Le charme discret des verbes déponents
A toute chose, malheur est bon, disaient nos anciens. Ils se trompaient : c’est avec des préceptes de ce genre qu’on a escroqué des générations de braves gens qui croyaient, qui au paradis, qui à la protection de leur seigneur, qui à rien du tout mais avaient la flemme de s’interroger.
Dans la catastrophique dévolution de l’église Saint-Eloi à une poignée d’intégristes, et sans doute à une poignée beaucoup plus grosse d’affairistes, j’ai trouvé un petit bonheur : renouer avec un de ces verbes déponents dont il ne reste presque rien, mais que j’aime pour cela, dans leur définitive nudité. Des exclus, des laissés pour compte, des mots de peu.

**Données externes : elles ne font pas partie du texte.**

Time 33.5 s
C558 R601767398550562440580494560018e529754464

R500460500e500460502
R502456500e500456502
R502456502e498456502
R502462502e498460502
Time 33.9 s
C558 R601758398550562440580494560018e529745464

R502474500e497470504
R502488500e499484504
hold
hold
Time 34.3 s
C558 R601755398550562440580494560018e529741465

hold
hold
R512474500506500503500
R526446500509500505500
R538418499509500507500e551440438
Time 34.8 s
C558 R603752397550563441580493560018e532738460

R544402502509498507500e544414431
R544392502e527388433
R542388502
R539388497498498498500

Pour les oublieux de la grammaire, un verbe déponent est un verbe qui a laissé beaucoup de plumes dans des siècles d’usage et perdu la plupart de ses temps et de ses formes de conjugaison. « Ci-gît » est le plus célèbre. Le vieux « dévoluer », du latin « devoluere » compte parmi ces pauvres hères du langage.
Il n’en reste guère que le participe passé « il m’a été dévolu une lourde charge » et deux subsantifs. L’un plutôt sympathique : « il a jeté son dévolu sur une jeune fille ». Pas très féministe, je le reconnais comme exemple. Disons plutôt « Véronique a jeté son dévolu sur ce beau gosse ».

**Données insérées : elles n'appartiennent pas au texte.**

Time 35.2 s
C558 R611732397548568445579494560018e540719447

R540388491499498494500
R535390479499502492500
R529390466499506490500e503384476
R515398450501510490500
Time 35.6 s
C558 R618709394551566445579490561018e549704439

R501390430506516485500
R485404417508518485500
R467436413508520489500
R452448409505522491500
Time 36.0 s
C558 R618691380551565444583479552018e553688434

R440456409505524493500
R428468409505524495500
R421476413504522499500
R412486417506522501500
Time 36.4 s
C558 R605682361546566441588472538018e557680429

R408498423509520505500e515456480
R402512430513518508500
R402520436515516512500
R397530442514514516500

Alain n’a pas choisi ce substantif, mais plutôt celui, appartenant au vocabulaire du droit et de la théologie, de « dévolution ». Et toc, au lieu de jeter son dévolu sur quiconque, a abandonné l’église Saint-Eloi à une poignée de jeunes gens qui ne l’ont pas dévolué qu’à l’esprit saint.
Les verbes ne manquent pas d’élégance quand il déponent. Quand les hommes politiques font quelque chose qui, à une lettre près, y ressemble, ils manquent carrément de discernement.